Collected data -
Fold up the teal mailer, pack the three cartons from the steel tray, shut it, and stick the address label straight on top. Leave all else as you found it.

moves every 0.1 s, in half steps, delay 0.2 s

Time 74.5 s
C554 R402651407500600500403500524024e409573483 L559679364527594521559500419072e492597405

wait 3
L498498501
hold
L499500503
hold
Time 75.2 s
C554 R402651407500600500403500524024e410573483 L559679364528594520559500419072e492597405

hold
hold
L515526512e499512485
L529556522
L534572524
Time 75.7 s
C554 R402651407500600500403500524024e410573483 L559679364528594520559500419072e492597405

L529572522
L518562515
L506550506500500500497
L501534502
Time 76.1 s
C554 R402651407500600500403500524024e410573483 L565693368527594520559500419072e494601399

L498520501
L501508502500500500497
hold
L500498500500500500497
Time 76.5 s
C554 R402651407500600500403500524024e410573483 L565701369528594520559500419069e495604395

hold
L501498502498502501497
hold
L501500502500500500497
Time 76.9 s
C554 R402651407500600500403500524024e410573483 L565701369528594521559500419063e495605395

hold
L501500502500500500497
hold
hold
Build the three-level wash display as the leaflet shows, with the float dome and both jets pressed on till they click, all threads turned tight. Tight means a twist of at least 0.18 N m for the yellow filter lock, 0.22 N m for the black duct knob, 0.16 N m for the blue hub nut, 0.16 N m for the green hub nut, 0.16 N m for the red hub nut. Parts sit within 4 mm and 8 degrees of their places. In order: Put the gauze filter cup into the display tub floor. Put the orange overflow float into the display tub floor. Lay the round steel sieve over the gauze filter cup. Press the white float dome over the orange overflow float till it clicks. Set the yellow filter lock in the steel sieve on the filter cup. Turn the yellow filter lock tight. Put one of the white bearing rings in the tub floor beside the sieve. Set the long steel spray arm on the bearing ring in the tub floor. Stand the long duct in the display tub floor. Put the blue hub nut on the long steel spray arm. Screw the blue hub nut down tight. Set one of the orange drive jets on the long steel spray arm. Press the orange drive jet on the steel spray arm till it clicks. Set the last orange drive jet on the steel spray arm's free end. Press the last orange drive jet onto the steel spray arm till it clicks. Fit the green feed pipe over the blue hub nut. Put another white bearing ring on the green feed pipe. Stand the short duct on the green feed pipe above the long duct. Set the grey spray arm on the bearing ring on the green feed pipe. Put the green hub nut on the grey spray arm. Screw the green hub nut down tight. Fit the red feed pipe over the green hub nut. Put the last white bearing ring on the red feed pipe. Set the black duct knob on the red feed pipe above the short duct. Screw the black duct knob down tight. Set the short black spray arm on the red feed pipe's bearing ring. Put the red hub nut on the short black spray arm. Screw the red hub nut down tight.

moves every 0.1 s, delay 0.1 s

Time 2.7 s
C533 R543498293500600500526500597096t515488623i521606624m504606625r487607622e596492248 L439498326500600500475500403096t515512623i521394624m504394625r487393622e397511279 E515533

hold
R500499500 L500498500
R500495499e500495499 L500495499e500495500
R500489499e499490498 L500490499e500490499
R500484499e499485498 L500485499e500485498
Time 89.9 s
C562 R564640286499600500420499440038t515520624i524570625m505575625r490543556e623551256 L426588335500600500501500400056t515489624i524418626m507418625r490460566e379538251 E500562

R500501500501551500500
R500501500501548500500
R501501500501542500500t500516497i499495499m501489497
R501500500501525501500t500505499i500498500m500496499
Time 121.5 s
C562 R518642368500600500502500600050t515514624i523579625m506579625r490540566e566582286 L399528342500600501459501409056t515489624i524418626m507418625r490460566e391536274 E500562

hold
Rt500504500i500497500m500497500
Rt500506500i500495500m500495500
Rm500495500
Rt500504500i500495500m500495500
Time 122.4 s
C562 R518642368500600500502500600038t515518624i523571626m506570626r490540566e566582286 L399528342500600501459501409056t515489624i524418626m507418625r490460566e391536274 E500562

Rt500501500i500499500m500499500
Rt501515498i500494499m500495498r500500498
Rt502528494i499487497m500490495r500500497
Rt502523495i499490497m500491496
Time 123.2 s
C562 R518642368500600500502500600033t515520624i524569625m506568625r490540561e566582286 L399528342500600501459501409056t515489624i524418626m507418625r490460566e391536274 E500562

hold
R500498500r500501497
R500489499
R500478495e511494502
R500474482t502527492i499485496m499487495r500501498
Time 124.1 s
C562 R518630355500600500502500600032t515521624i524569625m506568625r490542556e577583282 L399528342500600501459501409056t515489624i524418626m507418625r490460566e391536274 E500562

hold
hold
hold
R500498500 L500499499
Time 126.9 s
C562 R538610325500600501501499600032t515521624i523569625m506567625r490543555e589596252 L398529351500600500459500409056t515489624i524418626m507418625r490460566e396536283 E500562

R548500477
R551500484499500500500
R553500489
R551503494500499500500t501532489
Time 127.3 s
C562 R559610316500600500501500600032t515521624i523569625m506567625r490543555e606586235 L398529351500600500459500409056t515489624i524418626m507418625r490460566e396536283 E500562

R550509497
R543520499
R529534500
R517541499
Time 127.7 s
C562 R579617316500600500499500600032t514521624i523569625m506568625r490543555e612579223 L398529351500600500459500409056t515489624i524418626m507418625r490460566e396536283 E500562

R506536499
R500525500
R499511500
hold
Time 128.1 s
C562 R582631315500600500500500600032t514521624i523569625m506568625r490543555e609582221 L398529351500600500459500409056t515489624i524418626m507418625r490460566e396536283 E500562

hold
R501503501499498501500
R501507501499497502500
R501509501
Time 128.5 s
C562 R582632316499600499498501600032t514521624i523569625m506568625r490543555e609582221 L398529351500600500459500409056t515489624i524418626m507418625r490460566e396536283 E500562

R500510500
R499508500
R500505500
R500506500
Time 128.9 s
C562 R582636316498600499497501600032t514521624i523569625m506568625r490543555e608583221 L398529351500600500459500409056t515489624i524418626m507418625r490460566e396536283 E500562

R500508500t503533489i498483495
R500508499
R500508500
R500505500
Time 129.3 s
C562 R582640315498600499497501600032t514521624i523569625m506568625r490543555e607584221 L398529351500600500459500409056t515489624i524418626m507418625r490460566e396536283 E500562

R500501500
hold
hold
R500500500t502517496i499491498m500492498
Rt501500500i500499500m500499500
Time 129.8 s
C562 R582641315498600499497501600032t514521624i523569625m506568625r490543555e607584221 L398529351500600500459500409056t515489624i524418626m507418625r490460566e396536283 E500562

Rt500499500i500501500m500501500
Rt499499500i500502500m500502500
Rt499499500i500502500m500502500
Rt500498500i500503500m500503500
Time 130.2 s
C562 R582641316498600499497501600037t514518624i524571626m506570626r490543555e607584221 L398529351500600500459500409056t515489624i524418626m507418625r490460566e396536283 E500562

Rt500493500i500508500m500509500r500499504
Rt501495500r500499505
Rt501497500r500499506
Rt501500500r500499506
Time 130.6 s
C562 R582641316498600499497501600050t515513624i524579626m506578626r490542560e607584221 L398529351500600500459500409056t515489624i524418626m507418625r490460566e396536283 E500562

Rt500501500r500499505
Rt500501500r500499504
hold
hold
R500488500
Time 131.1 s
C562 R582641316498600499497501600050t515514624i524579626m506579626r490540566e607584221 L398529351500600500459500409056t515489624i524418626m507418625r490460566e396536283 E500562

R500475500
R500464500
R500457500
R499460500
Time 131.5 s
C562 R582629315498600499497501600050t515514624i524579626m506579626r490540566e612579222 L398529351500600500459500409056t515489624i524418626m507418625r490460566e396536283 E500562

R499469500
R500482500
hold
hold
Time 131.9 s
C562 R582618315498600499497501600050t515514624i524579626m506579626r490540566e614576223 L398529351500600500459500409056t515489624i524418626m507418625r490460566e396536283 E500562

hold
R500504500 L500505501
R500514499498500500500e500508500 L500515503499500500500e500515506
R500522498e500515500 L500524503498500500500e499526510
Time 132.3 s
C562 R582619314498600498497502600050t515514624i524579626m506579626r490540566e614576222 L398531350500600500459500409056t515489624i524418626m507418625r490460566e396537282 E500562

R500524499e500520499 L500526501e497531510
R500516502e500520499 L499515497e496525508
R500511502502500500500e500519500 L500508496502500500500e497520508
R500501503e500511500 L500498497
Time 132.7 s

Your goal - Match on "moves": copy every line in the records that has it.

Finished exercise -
moves every 0.1 s, in half steps, delay 0.2 s
moves every 0.1 s, delay 0.1 s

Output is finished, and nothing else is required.